Dynamic analysis of 4D hyperchaotic memristive system. a Phase diagram; b Lyapunov exponent spectrum with a = 4, b = 0.01, α = 36, β = 20, γ = 3, ρ = 3, versus q∈[0.75,1]; c bifurcation diagram with a = 4, b = 0.01, α = 36, β = 20, γ = 3, ρ = 3, versus q∈[0.75,1]

2.3 DNA encoding and decoding rules

A DNA sequence is composited of four nuclear acid bases ATCG (adenine, thymine, cytosine, guanine); here, A and T are complementary, and C and G are complementary. The information is represented binary in the current generation theory of the electronic computer, and in the DNA coding theory, all information is represented by four nuclear acid bases A, T, C, G. According to complementary rules of binary 0 and 1, the 00 and 11 are complementary, and 01 and 10 are complementary. Therefore, acid bases A, T, C and G are encoded 00, 01, 10 and 11. Obviously, the coding rules has 4! = 24 kinds, but only 8 kinds of coding rules are satisfied with Watson-Crick mutual complement rule [35], as shown in Table 1. DNA decoding is the opposite of DNA encoding. For instance, if the value of image pixel is 152, we can get the corresponding binary sequence “10011000,” and it can be encoded as “TCGA” based on Rule 1. If the encoded sequence is “TGCA,” it can be decoded “00100111” by Rule 3, the final DNA decoding result is decimal value 39.

Table 1 DNA encoding rules

2.4 DNA addition and subtraction rules

On the basis of traditional binary addition and subtraction, the DNA addition and subtraction are obtained. Thus, according to the eight kinds of DNA encoding rules, we can get the corresponding eight kinds of DNA addition and subtraction rules.
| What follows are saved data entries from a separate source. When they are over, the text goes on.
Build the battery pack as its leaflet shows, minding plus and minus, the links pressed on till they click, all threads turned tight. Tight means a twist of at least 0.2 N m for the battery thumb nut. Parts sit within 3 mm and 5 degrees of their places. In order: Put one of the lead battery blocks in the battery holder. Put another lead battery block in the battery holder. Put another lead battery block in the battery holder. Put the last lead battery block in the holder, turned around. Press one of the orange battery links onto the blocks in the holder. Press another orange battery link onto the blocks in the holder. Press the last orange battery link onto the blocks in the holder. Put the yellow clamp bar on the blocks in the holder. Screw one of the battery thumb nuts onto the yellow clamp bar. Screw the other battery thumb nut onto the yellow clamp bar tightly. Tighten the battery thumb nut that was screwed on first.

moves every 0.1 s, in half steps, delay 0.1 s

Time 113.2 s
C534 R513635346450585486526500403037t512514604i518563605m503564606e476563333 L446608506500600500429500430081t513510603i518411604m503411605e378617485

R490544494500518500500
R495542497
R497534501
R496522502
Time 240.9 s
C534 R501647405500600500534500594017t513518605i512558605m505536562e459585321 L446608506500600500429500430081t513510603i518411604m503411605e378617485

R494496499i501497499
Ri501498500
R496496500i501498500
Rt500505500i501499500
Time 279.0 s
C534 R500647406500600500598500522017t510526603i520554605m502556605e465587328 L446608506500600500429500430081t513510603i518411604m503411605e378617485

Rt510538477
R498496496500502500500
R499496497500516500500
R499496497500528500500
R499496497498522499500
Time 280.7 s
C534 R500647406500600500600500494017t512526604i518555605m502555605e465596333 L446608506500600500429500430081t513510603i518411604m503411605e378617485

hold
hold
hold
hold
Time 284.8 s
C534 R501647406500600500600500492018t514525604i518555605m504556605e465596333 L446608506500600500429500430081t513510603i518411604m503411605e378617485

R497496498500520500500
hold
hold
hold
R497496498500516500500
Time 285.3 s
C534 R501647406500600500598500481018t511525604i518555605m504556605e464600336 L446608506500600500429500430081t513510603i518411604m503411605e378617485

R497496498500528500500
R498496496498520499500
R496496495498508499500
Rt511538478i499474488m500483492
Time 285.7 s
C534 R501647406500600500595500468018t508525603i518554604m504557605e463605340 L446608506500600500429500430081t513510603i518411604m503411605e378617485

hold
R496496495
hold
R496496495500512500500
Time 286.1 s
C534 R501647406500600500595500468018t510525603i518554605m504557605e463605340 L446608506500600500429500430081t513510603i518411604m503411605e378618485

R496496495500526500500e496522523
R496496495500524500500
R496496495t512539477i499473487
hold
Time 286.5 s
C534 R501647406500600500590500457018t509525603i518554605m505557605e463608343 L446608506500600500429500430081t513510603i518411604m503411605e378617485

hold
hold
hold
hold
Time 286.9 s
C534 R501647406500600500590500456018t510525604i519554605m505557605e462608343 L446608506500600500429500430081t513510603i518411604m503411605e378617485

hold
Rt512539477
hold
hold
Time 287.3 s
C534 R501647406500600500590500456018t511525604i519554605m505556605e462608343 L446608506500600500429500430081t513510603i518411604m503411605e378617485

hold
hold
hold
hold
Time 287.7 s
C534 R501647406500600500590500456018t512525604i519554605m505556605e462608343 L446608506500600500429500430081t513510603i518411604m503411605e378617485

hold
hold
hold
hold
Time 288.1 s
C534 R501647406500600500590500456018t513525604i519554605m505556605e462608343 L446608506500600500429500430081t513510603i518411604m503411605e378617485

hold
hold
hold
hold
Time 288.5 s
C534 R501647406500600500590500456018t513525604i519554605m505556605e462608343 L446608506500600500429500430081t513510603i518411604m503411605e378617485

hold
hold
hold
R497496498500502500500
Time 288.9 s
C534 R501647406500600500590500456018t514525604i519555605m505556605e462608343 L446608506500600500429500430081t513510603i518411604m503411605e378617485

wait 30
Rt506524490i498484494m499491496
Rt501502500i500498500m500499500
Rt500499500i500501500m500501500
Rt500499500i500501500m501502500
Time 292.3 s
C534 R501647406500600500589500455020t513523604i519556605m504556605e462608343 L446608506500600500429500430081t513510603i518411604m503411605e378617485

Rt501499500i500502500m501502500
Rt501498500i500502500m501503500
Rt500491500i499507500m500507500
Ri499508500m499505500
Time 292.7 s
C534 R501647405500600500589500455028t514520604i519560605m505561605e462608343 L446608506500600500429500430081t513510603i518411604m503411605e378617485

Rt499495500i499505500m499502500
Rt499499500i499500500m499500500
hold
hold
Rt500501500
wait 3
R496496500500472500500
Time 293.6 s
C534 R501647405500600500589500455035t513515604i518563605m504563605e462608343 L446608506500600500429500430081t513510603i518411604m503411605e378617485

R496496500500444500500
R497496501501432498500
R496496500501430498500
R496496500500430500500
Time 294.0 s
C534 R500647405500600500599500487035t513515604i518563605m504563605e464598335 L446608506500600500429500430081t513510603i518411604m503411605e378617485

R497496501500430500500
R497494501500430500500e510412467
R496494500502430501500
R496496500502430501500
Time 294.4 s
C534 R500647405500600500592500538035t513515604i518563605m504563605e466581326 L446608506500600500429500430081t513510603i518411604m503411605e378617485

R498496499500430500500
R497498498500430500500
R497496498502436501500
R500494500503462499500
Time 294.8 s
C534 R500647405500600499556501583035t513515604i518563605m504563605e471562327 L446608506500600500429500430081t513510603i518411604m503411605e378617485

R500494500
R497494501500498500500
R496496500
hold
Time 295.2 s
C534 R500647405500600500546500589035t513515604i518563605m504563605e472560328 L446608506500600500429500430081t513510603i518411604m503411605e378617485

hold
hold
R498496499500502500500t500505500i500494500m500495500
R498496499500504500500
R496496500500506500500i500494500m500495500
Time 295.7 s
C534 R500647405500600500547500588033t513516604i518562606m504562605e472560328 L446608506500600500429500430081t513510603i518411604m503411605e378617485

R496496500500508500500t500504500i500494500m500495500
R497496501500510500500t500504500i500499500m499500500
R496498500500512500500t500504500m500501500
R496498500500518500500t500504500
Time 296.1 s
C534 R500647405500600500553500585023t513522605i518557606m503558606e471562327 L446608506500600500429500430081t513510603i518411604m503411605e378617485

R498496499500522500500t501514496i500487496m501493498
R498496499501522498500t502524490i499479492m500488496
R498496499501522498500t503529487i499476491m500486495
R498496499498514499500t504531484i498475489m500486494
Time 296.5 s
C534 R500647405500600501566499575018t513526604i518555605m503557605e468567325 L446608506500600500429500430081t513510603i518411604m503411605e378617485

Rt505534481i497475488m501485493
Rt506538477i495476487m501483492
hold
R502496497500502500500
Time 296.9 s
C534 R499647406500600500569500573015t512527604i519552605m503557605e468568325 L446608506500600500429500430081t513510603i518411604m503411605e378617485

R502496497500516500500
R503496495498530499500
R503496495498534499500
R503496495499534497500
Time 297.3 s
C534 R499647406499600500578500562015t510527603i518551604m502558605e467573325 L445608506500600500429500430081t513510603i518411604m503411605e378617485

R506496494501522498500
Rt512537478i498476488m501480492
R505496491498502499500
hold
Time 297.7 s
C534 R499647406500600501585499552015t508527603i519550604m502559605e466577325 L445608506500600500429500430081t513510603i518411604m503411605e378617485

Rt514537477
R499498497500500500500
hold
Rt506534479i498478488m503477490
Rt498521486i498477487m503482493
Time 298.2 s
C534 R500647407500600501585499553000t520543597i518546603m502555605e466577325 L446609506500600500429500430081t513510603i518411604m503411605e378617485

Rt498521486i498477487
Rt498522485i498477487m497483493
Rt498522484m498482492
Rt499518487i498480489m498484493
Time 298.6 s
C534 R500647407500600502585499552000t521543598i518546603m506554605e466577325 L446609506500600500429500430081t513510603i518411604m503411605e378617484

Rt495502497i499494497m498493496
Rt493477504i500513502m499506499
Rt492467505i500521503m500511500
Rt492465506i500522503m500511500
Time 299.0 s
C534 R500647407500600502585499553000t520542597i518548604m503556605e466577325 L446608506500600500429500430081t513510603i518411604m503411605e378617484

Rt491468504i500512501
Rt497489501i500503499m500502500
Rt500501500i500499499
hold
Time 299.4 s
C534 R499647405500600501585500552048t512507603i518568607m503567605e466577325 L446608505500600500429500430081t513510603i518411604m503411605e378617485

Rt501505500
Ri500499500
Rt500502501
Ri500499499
For example, on the basis of DNA encoding rule 1, DNA addition rule 1 and subtraction rule 1 are shown in Table 2.

Table 2 Addition rules and subtraction rules

2.5 DNA complementary rule

The DNA complementary rule [26] must satisfy Eq. (10) for each nucleotide xi.

$$ \left\{\begin{array}{l}{x}_i\ne L\left({x}_i\right)\ne L\left(L\left({x}_i\right)\right)\ne L\left(L\left(L\left({x}_i\right)\right)\right)\\ {}{x}_i=L\left(L\left(L\left(L\left({x}_i\right)\right)\right)\right)\end{array}\right. $$
(10)

where L (xi) and xi are basic pairs and they are complementary, the basic pairs are satisfied with the injective map.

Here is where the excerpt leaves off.